Isothermal Solution Calorimetry
In the isothermal (constant temperature) solution calorimeter, the heat change during the solution process is compensated for by an equal but opposite energy change, such that the temperature of the solvent-solute system (i.e. solution) remains essentially constant. This equal but opposite energy change is measured and, when its sign is reversed, provides the enthalpy of solution. For isothermal calorimeters, response is relatively slow, but the compensation process eliminates the effects of heat losses to or heat gains from the bath. Therefore, isothermal solution calorimeters are more advantageous than isoperibol solution calorimeters when the solution process is relatively slow.

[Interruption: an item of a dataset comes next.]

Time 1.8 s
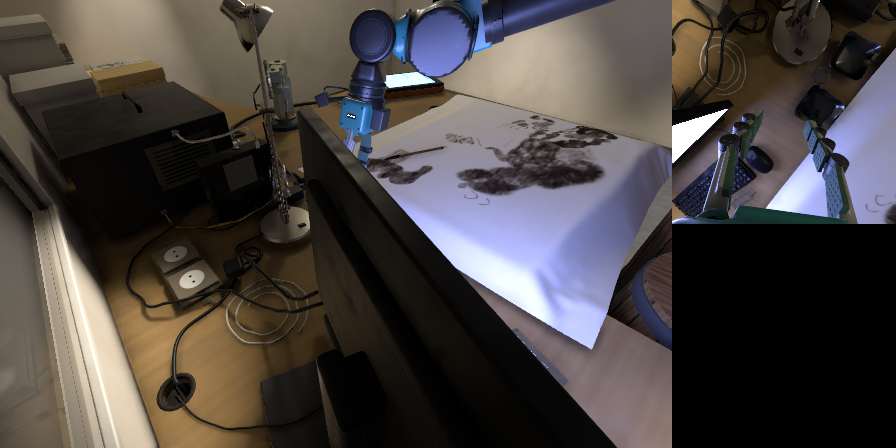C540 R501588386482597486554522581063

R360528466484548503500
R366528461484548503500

SOLUTION CALORIMETER CALIBRATION
To ensure the accuracy of the calorimeter, chemical calibrations must be performed on a regular basis. For an endothermic solution process, the calibration of the calorimeter is checked by measuring the heat absorbed during the dissolution of potassium chloride in distilled water at 298.15 K (25.0 °C). The established enthalpy change in this endothermic process is 235.5 J/g (17.56 kJ/mol). For an exothermic solution process, the calorimeter is checked by measuring the heat evolved during the dissolution of 5 g per litre of tromethamine [tris(hydroxymethyl)aminomethane, THAM] in a 0.1 mol/L aqueous hydrochloric acid solution at 298.15 K (25.0 °C). The established heat for the aforementioned process is -246.0 J/g (-29.80 kJ/mol).
SAMPLE HANDLING
The chemical and physical stability of solids may decrease with decreasing crystallinity. In particular, solids of low crystallinity, especially amorphous solids, tend to sorb water vapour from the atmosphere, leading to crystallisation and a corresponding gain in crystallinity. For these reasons, anhydrous samples whose crystallinity is to be determined must be stored at zero humidity or below critical humidity levels in sealed chambers containing a desiccant, preferably containing an indicator of effectiveness. If crystallinity-humidity studies are to be carried out, the sample is stored in a sealed chamber containing a saturated salt solution to provide a defined relative humidity.